Did you have anyone in your life, or any pop culture reference points, to model Lorelai on?
Ironically, that person was my father. He has been married to my stepmother for over 25 years, but there were about 10 years before that when it was just me and my dad. It was a win. I remember thinking, “I am so lucky.” We had a special kind of friendship: I came along to dinner and dates. He took me to concerts. We’d go on road trips. I didn’t have a strong idea of how to play a mom—my mom was in my life, but not on a daily basis. I came into it without an idea of how moms “should act” or how it “should be.” I came in thinking of my friendship with my dad–that was my model.
Gilmore Girls allowed Lorelai a sexuality that a lot of TV parents don’t have. Her relationships didn’t always work out, and she showed a lot of vulnerability and humanity in those moments…
I think of these characters as being somewhat real. Lorelai was a young girl when she had a child, and didn’t really get to be a teenager, because she had to grow up real fast. I used to think that if you didn’t get to experience your teenage years, you might circle back to them a couple of times. There was a part of her that—not in the greatest way, but not in the worst way—got stuck there and was still like, “Hey guys! Let’s go to the game! It’s Friday night!” or whatever. She still had that energy, and was like, “What? I had to check out for 15 years to raise this kid, but I’m ready to have a good time now!”
It can feel frustrating when your parent seems to have lost the memory of what it’s like to be your age. Frankly, you [as a parent] can relate, as well as you possibly can, to what it was like to be a teenager, but you forget.
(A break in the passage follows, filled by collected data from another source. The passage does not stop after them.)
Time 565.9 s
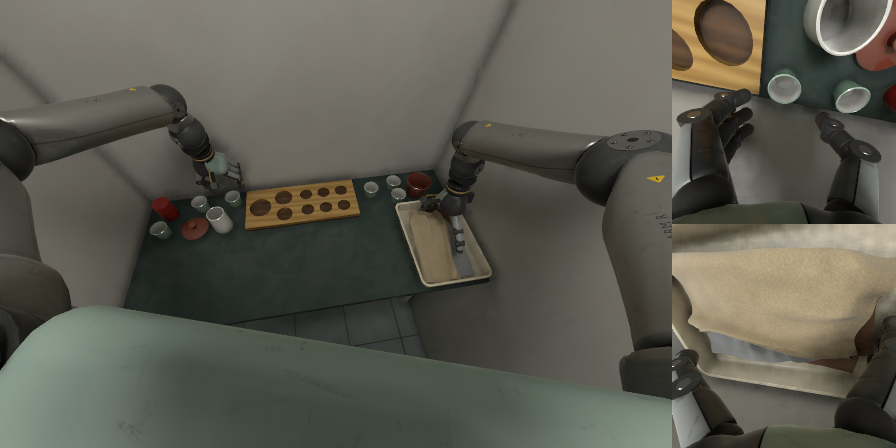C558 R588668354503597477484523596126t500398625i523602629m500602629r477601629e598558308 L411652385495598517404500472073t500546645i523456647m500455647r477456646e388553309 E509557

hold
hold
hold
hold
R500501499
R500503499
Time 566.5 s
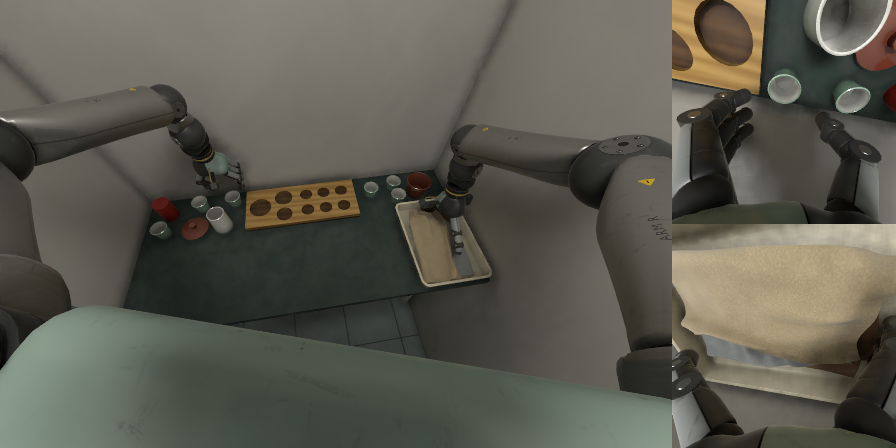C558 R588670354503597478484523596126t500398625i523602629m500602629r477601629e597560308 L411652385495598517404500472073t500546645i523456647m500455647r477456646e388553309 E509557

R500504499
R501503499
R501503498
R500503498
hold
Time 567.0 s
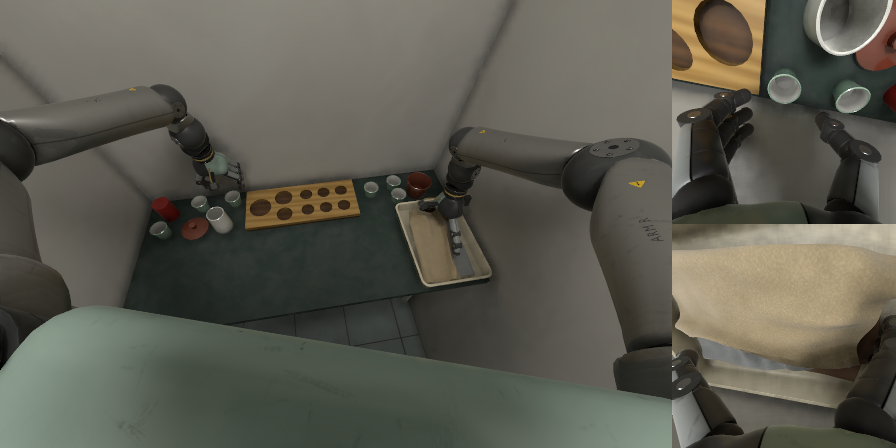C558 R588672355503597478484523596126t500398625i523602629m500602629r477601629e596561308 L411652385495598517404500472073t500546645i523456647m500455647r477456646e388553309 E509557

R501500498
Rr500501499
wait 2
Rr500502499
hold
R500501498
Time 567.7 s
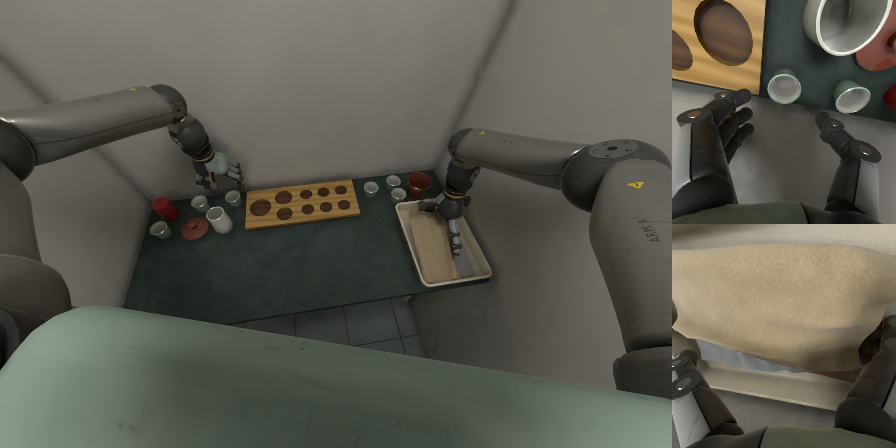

You get older and you see things through a different lens and you forget how new everything is in adolescence: having your first connection to somebody, falling in love, and what an incredibly big deal it is when it first happens. I think a character like Lorelai never got too far away from that. And, that could be frustrating. The show opens with a guy flirting with us [Lorelai and Rory] both, and that was always sort of the thing: “They’re so close, isn’t that going to step on Rory’s toes once in a while?”